The company’s mean estimate for sales for the current quarter ending June-16 is 102.64 million by 4 analysts. The means estimate of sales for the year ending Dec-16 is 409.22 million by 4 analysts.
The mean price target for the shares of W&T Offshore, Inc. (NYSE:WTI) is at 2.50 while the highest price target suggested by the analysts is 4.00 and low price target is 1.50. The mean price target is calculated keeping in view the consensus of 8 brokerage firms.
The average estimate of EPS for the current fiscal quarter for W&T Offshore, Inc. (NYSE:WTI) stands at -0.69 while the EPS for the current year is fixed at -2.71 by 6 analysts.
The next one year’s EPS estimate is set at -1.06 by 7 analysts while a year ago the analysts suggested the company’s EPS at -2.71. The analysts also projected the company’s long-term growth at -30.70% for the upcoming five years.
In its latest quarter ended on 31st March 2016, W&T Offshore, Inc. (NYSE:WTI) reported earnings of -$0.95. The posted earnings missed the analyst’s consensus by -$0.05 with the surprise factor of -5.60%. In the matter of earnings surprises, the term “Cockroach Effect” is often implied. Cockroach Effect is a market theory that suggests that when a company reveals bad news to the public, there may be many more related negative events that have yet to be revealed. In the case of earnings surprises, if a company is suggesting a negative earnings surprise it means there are more to come.
On May 4, 2016 W&T Offshore, Inc. (WTI) reported its first quarter 2016 operations and financial results, as well as its 2016 second quarter and full year production and expense guidance. Some of the key items and subsequent events include:
Production for the first quarter of 2016 averaged 43,317 barrels of oil equivalent (“Boe”) per day (3.9 million Boe for the quarter), 57.4% of which was oil and liquids. Oil production increased 0.6% for the first quarter of 2016 compared to the first quarter of 2015; while natural gas production decreased 18.4% and natural gas liquids (NGL) production decreased 19.2% as we continued our focus on oil related projects. Oil production was deferred as our largest oil producing field was offline for three weeks as a result of a scheduled maintenance project on a third-party pipeline that services the platform.
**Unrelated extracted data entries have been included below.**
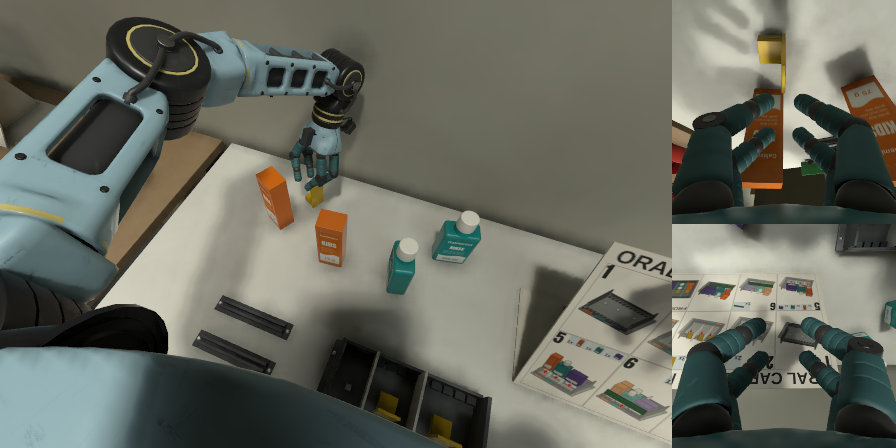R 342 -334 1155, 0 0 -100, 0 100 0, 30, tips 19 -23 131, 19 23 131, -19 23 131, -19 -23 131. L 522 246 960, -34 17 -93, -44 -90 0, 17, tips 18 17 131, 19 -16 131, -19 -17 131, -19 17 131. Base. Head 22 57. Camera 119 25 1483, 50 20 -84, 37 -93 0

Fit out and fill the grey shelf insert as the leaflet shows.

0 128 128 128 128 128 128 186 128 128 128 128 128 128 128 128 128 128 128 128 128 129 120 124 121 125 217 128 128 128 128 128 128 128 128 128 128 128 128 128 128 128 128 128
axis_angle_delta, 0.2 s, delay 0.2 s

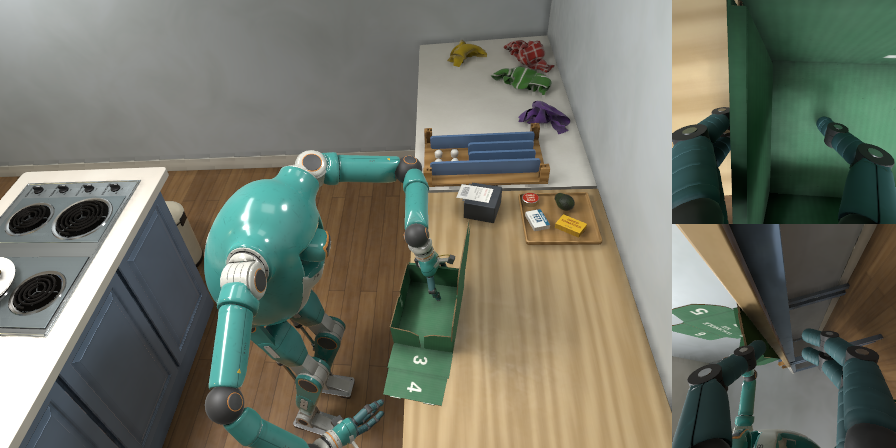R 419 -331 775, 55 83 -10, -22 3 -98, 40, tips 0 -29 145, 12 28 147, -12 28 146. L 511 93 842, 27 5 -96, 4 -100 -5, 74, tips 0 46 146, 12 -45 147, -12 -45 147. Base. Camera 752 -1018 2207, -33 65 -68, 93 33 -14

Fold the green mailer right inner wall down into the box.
Full year production and expense guidance remains the same.
Revenues for the first quarter of 2016 were $77.7 million, 72.0% of which was from oil and NGLs.
Lease operating expenses (“LOE”) declined 16.6% for the first quarter of 2016 to $44.5 million compared to $53.3 million in the first quarter of 2015 reflecting our focus on expense management. General and administrative expenses decreased 20.8% for the first quarter of 2016 to $16.4 million with reduced headcount, reduced contractor usage and other cost saving measures.
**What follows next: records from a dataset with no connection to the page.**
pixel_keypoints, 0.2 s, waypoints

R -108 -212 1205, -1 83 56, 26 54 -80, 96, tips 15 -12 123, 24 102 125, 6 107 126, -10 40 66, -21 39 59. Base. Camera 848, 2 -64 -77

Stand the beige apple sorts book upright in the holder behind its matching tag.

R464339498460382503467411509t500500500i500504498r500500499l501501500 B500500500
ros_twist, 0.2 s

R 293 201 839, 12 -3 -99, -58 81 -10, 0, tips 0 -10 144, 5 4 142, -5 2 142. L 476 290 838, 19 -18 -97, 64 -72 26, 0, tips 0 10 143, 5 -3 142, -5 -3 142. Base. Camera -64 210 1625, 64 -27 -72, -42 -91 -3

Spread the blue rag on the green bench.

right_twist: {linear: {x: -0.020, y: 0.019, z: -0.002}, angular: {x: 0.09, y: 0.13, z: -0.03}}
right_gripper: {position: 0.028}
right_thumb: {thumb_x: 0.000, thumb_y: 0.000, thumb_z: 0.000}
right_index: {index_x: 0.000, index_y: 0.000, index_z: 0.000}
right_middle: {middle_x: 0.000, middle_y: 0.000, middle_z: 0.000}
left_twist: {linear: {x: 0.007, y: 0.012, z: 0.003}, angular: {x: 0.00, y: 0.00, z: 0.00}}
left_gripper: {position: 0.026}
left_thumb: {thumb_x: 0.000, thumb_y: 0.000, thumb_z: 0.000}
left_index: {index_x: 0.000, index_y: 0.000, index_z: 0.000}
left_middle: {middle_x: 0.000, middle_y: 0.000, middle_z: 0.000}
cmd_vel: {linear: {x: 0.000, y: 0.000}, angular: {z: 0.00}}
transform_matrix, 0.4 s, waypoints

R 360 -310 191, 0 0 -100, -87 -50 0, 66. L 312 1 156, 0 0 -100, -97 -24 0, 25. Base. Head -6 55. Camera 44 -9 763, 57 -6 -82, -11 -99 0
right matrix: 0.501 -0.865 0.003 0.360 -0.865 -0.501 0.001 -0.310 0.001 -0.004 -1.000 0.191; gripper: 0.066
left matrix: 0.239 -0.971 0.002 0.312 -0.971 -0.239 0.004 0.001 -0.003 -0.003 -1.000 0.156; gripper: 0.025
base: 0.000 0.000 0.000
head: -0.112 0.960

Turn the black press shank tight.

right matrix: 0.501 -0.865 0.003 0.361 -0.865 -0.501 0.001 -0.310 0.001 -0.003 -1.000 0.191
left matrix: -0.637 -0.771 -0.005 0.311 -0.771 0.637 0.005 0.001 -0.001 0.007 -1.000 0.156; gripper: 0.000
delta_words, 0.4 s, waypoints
Tracy W. Krohn, W&T Offshore’s Chairman and Chief Executive Officer, stated, “With the continued weakness in commodity prices, we remained focused on prudently managing our cash balance and liquidity position, while minimizing our capital expenditures and judiciously managing our expenses.
“Our oil production remains strong as we benefit from good production rates at Big Bend, Dantzler, Medusa and our Ewing Bank 910 projects that were placed on line within the last year. With no material near-term lease expirations and most of our acreage held by production, we have no new wells currently planned for the remainder of 2016 and will continue to reduce expenses as we focus on returning operating margins to acceptable levels.”